Question 4.3: A practical application of electrostatics is in electrostati...

Ignoring the coulombic force between particles, the electrostatic force is acting horizontally while the gravitational force (weight) is acting vertically on the particles. Thus

QE=m\frac{d^{2}x}{dt^{2}}a_{x}

or

\frac{d^{2}x}{dt^{2}}=\frac{Q}{m}E

Integrating twice gives

x=\frac{Q}{2m}Et^{2}+c_{1}t +c_{2}

where c_{1} and c_{2} are integration constants.
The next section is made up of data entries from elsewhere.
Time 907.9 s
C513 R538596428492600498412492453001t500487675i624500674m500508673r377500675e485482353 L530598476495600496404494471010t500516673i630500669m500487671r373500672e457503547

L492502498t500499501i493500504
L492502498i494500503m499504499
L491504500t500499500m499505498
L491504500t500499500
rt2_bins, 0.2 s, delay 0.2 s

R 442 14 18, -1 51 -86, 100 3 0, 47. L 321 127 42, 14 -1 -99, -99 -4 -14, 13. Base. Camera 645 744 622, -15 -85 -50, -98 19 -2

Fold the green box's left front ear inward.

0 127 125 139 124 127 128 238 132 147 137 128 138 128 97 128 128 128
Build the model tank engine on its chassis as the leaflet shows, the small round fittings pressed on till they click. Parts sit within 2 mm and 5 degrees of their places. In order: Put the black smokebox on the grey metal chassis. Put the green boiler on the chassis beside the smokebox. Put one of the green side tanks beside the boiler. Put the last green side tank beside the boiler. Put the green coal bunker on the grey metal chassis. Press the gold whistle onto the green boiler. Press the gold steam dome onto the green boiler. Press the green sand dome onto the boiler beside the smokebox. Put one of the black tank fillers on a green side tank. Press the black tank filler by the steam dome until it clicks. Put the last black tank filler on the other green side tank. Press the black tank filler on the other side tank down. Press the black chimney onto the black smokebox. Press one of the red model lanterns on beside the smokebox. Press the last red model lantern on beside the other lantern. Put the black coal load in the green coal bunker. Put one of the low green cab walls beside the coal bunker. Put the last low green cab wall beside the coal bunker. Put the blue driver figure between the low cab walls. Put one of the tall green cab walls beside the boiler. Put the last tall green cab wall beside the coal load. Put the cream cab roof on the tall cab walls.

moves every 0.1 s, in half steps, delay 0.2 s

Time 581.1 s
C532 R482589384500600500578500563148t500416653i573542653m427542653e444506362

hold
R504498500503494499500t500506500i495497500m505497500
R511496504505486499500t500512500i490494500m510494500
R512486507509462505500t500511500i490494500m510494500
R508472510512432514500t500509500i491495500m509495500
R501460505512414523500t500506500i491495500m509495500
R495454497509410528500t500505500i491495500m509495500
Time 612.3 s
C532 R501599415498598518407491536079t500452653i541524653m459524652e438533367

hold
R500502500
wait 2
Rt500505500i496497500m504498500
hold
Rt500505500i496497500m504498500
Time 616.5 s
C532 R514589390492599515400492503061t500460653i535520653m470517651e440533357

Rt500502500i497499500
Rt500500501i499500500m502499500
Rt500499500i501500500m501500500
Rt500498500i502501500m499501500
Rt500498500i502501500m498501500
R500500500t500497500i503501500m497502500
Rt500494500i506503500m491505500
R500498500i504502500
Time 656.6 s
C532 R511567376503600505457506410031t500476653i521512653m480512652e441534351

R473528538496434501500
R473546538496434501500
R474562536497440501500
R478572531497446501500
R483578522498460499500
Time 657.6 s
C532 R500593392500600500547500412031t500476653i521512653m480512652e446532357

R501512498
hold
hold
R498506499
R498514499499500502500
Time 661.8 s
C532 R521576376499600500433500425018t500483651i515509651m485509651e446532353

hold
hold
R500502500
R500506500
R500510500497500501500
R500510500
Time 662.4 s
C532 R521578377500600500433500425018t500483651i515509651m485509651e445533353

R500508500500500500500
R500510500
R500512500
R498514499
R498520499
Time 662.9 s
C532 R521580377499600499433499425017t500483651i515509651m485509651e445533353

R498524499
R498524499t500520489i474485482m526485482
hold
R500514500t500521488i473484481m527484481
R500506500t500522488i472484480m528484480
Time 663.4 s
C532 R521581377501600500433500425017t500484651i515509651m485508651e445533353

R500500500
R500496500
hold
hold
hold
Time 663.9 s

Similarly

-mg=m\frac{d^{2}y}{dt^{2}}

or

\frac{d^{2}y}{dt^{2}}=-g

Integrating twice, we get

y=-1/2gt^{2}+c_{3}t+c_{4}

Since the initial displacement is zero

x\left(t=0\right)=0\rightarrow c_{2}=0

y\left(t=0\right)=0\rightarrow c_{4}=0

Also, because of zero initial velocity

\frac{dx}{dt}|_{t=0}=0\rightarrow c_{1}=0

\frac{dy}{dt}|_{t=0}=0\rightarrow c_{3}=0

Thus

x=\frac{QE}{2m}t^{2},      y=-\frac{1}{2}gt^{2}

When y=-80cm=-0.8m

t^{2}=\frac{0.8\times 2}{9.8}=0.1633

and

x=1/2\times 9\times 10^{-6}\times 5\times 10^{5}\times 0.1633=0.3673m

The separation between the particles is 2x=73.47cm.